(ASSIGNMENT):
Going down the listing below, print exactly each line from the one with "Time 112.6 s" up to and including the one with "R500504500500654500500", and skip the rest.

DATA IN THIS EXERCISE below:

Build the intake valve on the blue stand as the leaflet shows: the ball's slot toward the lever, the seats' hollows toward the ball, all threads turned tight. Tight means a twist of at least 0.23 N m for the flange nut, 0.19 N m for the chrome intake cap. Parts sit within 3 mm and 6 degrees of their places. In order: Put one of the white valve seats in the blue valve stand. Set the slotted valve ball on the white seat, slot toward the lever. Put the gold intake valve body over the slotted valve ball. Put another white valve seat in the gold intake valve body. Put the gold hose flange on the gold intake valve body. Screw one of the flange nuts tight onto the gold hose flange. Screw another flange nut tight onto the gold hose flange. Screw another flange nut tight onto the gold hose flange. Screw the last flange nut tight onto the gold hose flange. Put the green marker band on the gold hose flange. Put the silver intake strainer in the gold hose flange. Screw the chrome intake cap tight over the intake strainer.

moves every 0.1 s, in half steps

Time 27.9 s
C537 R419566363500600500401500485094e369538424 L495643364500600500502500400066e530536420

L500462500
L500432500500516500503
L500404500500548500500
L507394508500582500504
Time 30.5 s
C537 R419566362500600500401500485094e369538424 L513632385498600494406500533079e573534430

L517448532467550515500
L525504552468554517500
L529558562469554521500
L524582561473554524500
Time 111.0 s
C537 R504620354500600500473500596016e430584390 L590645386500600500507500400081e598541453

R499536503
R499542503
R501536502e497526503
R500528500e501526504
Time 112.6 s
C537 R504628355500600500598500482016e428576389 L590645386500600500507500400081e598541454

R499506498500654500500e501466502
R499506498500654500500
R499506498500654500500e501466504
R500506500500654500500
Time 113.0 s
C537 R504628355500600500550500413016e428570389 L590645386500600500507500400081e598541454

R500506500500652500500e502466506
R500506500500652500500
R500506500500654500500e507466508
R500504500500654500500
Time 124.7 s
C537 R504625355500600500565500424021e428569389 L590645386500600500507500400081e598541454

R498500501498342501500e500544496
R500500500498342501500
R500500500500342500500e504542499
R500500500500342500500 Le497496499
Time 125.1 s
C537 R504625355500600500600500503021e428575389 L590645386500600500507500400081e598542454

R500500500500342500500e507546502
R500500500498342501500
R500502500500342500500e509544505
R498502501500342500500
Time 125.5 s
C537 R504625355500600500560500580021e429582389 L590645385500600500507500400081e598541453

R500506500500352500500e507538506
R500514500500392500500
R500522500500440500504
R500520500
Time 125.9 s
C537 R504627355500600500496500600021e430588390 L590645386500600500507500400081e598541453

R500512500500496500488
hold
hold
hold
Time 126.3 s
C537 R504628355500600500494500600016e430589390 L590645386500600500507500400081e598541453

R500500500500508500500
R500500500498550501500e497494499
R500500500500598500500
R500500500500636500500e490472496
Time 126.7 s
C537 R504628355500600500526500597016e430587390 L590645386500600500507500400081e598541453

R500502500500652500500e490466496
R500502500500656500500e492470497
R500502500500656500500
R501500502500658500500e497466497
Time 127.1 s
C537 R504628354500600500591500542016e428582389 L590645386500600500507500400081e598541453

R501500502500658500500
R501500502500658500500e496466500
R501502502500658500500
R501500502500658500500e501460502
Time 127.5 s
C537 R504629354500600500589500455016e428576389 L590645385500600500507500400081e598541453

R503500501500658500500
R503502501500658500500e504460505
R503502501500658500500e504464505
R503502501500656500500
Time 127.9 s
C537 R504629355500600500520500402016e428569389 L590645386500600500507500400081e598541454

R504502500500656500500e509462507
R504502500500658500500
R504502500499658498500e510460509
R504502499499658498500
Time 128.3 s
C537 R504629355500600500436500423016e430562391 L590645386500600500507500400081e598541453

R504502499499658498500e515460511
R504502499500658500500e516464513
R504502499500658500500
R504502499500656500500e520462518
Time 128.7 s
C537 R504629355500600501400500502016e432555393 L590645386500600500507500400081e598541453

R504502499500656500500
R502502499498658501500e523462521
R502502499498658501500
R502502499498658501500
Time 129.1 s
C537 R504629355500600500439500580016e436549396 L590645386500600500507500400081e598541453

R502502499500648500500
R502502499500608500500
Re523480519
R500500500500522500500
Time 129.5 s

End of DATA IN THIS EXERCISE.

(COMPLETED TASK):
Time 112.6 s
C537 R504628355500600500598500482016e428576389 L590645386500600500507500400081e598541454

R499506498500654500500e501466502
R499506498500654500500
R499506498500654500500e501466504
R500506500500654500500
Time 113.0 s
C537 R504628355500600500550500413016e428570389 L590645386500600500507500400081e598541454

R500506500500652500500e502466506
R500506500500652500500
R500506500500654500500e507466508
R500504500500654500500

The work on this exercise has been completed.